I didn’t do it because I still love her, You know that, Charles said silently, opening his eyes and looking up into the twisted branches above his head. He said it as though Love Himself were there on the rock beside him. Charles made little difference between this kind of inner talk and prayer, letting one become the other, the way speaking could fountain into singing and settle again to ordinary talk. I mean, he amended conscientiously, I do love her, but not in the old way. Love said nothing, though it seemed to Charles that the quiet took on a certain ambiguous quality. I am not condoning heresy, he added firmly. I know the danger of mistaking single truths, or angers, or plain craziness for You. But I will never believe that You want cruelty. The river music seemed to grow louder in the stillness. And if I’m not supposed to judge what’s being done to the Huguenots, Charles said, reaching his customary closing argument in the one-sided debate, why did You give me a conscience? Love continued to say nothing, as was also customary. But it was a vast, still nothing, and it calmed Charles’s arguing into sleep.

He woke, instantly alert, the way he’d learned to wake in the army, sat up, and started pulling on his stockings and boots, listening intently again to the countryside. Nothing seemed to have changed, except that a pair of ducks, a bright feathered male and his softly brown mate, floated past, riding the river. Sitting with a boot in his hand, Charles watched them disappear around a bend. An old Provençal poem sang through his mind.

Joyous in love, I make my aim forever deeper in Joy to be.

The perfect Joy’s the goal for me: So the most perfect lady I claim . . .

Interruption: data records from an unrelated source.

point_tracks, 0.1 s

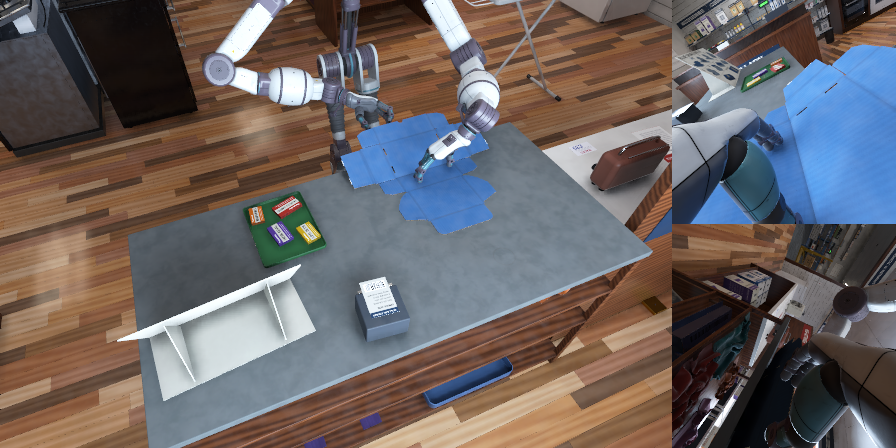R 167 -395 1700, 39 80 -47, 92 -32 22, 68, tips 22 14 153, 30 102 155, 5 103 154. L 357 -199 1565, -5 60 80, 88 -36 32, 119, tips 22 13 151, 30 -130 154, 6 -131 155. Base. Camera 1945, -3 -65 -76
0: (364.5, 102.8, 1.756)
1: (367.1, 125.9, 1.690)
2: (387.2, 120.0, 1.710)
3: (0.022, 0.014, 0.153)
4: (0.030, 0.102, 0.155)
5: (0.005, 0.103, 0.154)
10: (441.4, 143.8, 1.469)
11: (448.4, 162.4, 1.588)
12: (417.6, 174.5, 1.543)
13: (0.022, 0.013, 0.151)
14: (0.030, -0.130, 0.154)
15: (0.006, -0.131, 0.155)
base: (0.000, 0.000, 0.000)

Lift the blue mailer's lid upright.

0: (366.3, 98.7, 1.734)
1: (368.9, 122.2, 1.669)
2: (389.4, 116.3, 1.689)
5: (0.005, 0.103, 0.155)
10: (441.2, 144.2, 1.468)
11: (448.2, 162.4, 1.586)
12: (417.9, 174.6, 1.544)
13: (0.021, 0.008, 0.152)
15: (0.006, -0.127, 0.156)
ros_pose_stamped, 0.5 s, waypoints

He pulled on the boot, wondering if Pernelle remembered the poem and the music he’d made and set it to, for singing to her. He hoped Geneva would prove a true home for her, prayed that she and her child, Lucie, and her young sister-in-law, Julie, were safely there, at their journey’s end. He still shuddered when he thought of their miraculous flight through silent, sleeping Nîmes. In the army, he’d earned a reputation as a scout and spy, and that night he’d been grateful for it. Once they were away from Nîmes, the women had passed unquestioned in the nuns’ habits his sister had hidden in the basket she’d given him, and they’d explained Lucie as a child in their charge, now going to live with an aunt in Orange. In Carpentras, again wearing their own clothes, Pernelle and Julie had passed as a Catholic widow and her maid at the convent guesthouse near the Jesuit college where Charles lodged them. And there the Virgin made them another miracle. A wealthy elderly widow at the guesthouse, on her way home to her lands near the Swiss border after a leisurely pilgrimage to shrines of Our Lady, fell in love with little Lucie and invited Pernelle to travel in her entourage. Giddy with relief and trying to ignore the pain in his heart, Charles had watched the lumbering coach and its six armed outriders dwindle and disappear into the distance. He would never see Pernelle again. Which, of course, was as it should be.